However, medications are available to help when symptoms interfere with
functioning. Unfortunately, there is no one medication that is helpful to
all persons with TS, nor does any medication completely eliminate
symptoms; in addition, all medications have side effects. Instead, the
available TS medications are only able to help reduce specific symptoms.
Some patients who require medication to reduce the frequency and
intensity of the tic symptoms may be treated with neuroleptic drugs such
as haloperidol and pimozide. These medications are usually given in very
small doses that are increased slowly until the best possible balance
between symptoms and side effects is achieved.
Recently scientists have discovered that long-term use of neuroleptic
drugs may cause an involuntary movement disorder called tardive dyskinesia.

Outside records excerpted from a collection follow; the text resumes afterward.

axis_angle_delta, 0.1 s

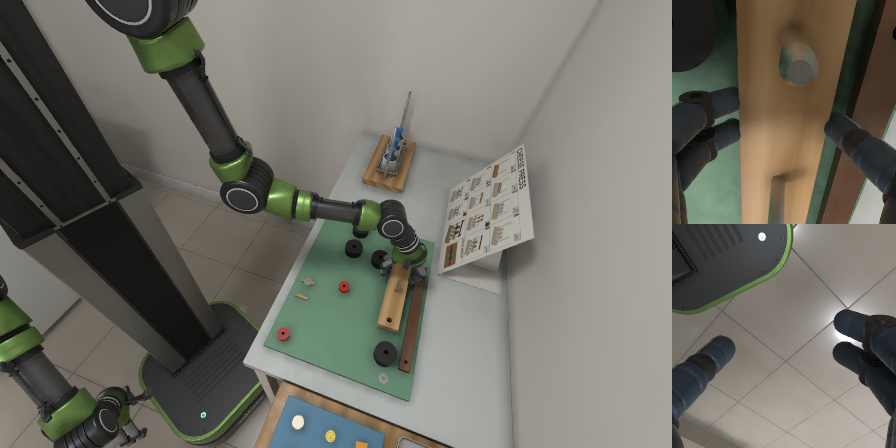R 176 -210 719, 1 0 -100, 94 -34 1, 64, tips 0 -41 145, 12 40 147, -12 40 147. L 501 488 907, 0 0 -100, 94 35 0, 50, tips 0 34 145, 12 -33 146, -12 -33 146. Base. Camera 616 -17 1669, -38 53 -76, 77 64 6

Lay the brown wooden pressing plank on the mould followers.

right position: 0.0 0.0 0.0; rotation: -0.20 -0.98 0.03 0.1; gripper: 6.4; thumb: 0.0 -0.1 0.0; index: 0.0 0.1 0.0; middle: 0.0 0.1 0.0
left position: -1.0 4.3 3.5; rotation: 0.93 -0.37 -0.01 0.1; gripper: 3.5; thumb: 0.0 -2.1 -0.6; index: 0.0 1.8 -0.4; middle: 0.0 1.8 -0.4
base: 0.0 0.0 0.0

However, this condition usually disappears when medication is
discontinued. Short-term side effects of haloperidol and pimozide include
muscular rigidity, drooling, tremor, lack of facial expression, slow
movement, and restlessness. These side effects can be reduced by drugs
commonly used to treat Parkinson's disease. Other side effects such as
fatigue, depression, anxiety, weight gain, and difficulties in thinking
clearly may be more troublesome.
Clonidine, an antihypertensive drug, is also used in the treatment of
tics. Studies show that it is more effective in reducing motor tics than
reducing vocal tics. Fatigue, dry mouth, irritability, dizziness,
headache, and insomnia are common side effects associated with clonidine
use. Fluphenazine and clonazepam may also be prescribed to help control
tic symptoms.
Medications are also available to treat some of the associated
behavioral disorders. Stimulants such as methyphenidate, pemoline, and
dextroamphetamine, usually prescribed for attention deficit disorders,
although somewhat effective, have also been reported to increase tics;
therefore their use is controversial. For obsessive compulsive behaviors
that significantly disrupt daily functioning, fluoxetine, clomipramine,
sertraline, and paroxetine may be prescribed.

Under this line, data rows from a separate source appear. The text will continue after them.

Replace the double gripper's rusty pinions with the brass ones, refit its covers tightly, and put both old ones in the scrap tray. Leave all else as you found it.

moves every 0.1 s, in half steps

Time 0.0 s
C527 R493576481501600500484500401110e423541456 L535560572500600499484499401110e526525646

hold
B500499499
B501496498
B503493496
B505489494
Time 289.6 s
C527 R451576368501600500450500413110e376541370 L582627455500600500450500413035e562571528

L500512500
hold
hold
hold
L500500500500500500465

Other types of therapy may also be helpful. Although psychological
problems do not cause TS, psychotherapy may help the person better cope
with the disorder and deal with the secondary social and emotional
problems that sometimes occur. Psychotherapy does not help suppress the
patient's tics.
Relaxation techniques and biofeedback may be useful in alleviating
stress which can lead to an increase in tic symptoms.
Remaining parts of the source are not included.